Aft Stem Tube Bearings (as yet untested)
Forward Stem Tube Bearings
Cooper Split Roller Bearing
Lube Oil Purifiers
Oily Water Separator
Fresh Water Systems
Chilled Water System
400 Hz Switchboard
Electrical distribution system (mechanical)
Emergency Diesel Generator (EDG)
Helicopter Power Supply
Local Monitoring & Alarm System
Diesel Fuel Transfer & Purification System
Outfit and spares
An Opportunity in the form of a Problem:
The Coast Guard has been using a National Security Cutter over the last two summers to provide the equivalent of a Coast Guard Section afloat in the absence of infrastructure ashore, effectively a helicopter airstation, a small boat station, communications, and command and control.
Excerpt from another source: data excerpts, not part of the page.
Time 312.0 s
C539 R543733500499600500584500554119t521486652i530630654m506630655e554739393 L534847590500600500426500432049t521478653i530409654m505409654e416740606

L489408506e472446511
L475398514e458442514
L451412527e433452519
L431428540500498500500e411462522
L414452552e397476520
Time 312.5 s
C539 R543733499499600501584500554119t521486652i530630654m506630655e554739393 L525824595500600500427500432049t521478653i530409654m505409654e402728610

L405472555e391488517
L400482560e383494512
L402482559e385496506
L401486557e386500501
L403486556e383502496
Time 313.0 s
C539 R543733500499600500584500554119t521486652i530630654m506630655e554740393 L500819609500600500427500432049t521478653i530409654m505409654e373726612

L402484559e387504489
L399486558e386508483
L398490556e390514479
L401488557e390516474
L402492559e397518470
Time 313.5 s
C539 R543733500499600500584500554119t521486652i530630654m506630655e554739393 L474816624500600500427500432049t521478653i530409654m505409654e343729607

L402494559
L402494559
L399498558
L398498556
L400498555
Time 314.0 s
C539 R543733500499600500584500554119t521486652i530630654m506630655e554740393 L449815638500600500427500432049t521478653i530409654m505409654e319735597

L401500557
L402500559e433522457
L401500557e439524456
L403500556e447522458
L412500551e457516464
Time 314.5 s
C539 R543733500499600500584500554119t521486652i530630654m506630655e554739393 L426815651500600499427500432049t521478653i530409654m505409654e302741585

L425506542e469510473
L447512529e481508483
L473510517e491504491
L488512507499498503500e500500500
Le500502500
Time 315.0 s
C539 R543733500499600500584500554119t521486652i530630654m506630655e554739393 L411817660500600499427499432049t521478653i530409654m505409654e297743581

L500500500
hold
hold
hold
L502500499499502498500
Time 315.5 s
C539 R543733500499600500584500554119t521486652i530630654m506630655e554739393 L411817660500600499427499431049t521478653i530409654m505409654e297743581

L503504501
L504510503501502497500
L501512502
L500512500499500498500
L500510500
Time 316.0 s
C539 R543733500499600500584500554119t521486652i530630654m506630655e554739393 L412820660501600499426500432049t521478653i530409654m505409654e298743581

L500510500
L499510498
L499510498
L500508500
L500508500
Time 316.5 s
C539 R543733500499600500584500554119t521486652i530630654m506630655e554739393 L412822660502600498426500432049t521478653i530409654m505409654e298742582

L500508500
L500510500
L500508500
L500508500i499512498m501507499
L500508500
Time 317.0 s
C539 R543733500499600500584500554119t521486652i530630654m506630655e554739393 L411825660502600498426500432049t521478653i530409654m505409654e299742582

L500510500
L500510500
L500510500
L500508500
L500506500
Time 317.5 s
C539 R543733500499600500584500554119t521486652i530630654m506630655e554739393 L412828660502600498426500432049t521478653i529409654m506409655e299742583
These very expensive ships certainly have a number of desirable characteristics, but they are hardly what one would envision if planning an Arctic station ship from scratch. The hull is simply not strong enough for the environment. Not only is it not an icebreaker, it is not even ice strengthened.
If we take advantage of the Polar Sea’s still robust hull, by spending more money up front (Congress would have to appropriate it, it could not come out of hide) and replace the engineering plant with good choices that both reduce manning and increase reliability, we might have effectively an additional medium icebreaker for up to 25 years.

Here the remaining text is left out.